Nitrogen Cycle Diagram

Why Is the Nitrogen Cycle Important? | Nitrogen Fixation | Nitrogen Cycle Process

Nitrogen – What is it?

Nitrogen is required for life as a constituent of proteins and nucleic acids. Nitrogen exists in a variety of forms and is constantly cycled between these forms by a variety of microorganisms.

While nitrogen is abundant in the atmosphere as diatomic nitrogen gas (N2), it is exceedingly stable and requires a tremendous deal of energy to convert to other forms.

Historically, the biologically accessible forms of nitrogen, NO3- and NH3, were frequently limited; however, modern anthropogenic operations, such as fertilizer manufacturing, have significantly enhanced nitrogen availability to living organisms.

Nitrogen cycling between its various forms is a complicated process involving a variety of bacteria and environmental factors.

What is Nitrogen Cycle?

The nitrogen cycle is a biogeochemical process that converts nitrogen into a variety of chemical forms as it travels through the atmosphere, terrestrial, and marine environments. Nitrogen conversion can occur in either biological or physical processes.

Fixation, ammonification, nitrification, and denitrification are all critical processes in the nitrogen cycle.

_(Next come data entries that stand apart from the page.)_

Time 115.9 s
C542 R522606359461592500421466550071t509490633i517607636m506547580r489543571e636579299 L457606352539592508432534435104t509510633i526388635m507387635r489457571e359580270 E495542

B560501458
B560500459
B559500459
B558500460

The bulk (78 percent) of the Earth’s atmosphere is nitrogen, making it the primary source of nitrogen.

However, atmospheric nitrogen is scarce for biological use, resulting in a nitrogen shortage in a variety of ecosystems.

Ecologists are particularly interested in the nitrogen cycle because nitrogen availability can alter the rate of critical ecosystem processes such as primary production and breakdown.

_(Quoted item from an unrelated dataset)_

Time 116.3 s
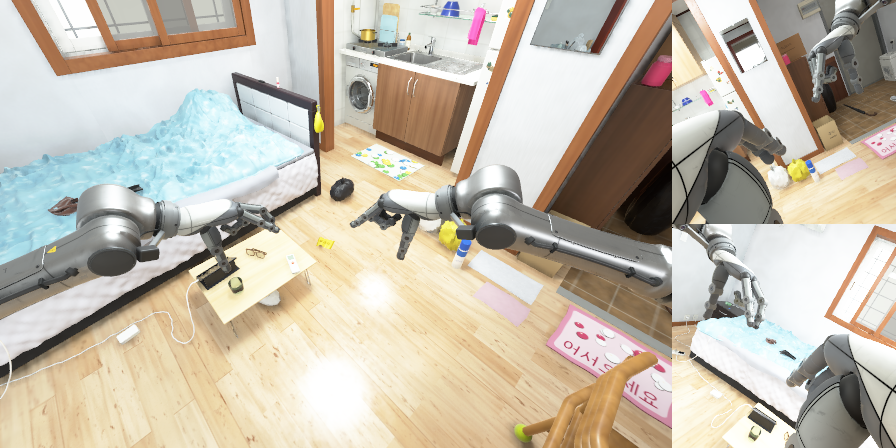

Human activities such as the combustion of fossil fuels, the use of synthetic nitrogen fertilizers, and the discharge of nitrogen into wastewater have had a tremendous effect on the global nitrogen cycle.

Human manipulation of the global nitrogen cycle has the potential to have a detrimental effect on both the natural environment and human health.

Nitrogen Cycle Process

The Nitrogen Cycle is a process in which nitrogen is converted into a variety of forms and then returned to the atmosphere through the soil and organisms. Numerous processes are involved, including nitrogen fixation, nitrification, denitrification, degradation, and putrefaction.

Nitrogen is essential to life because it is a key component of proteins and nucleic acids. Nitrogen occurs in many forms and is continuously cycled among these forms by a variety of bacteria.

Although nitrogen is abundant in the atmosphere as diatomic nitrogen gas (N2), it is extremely stable, and conversion to other forms requires a great deal of energy.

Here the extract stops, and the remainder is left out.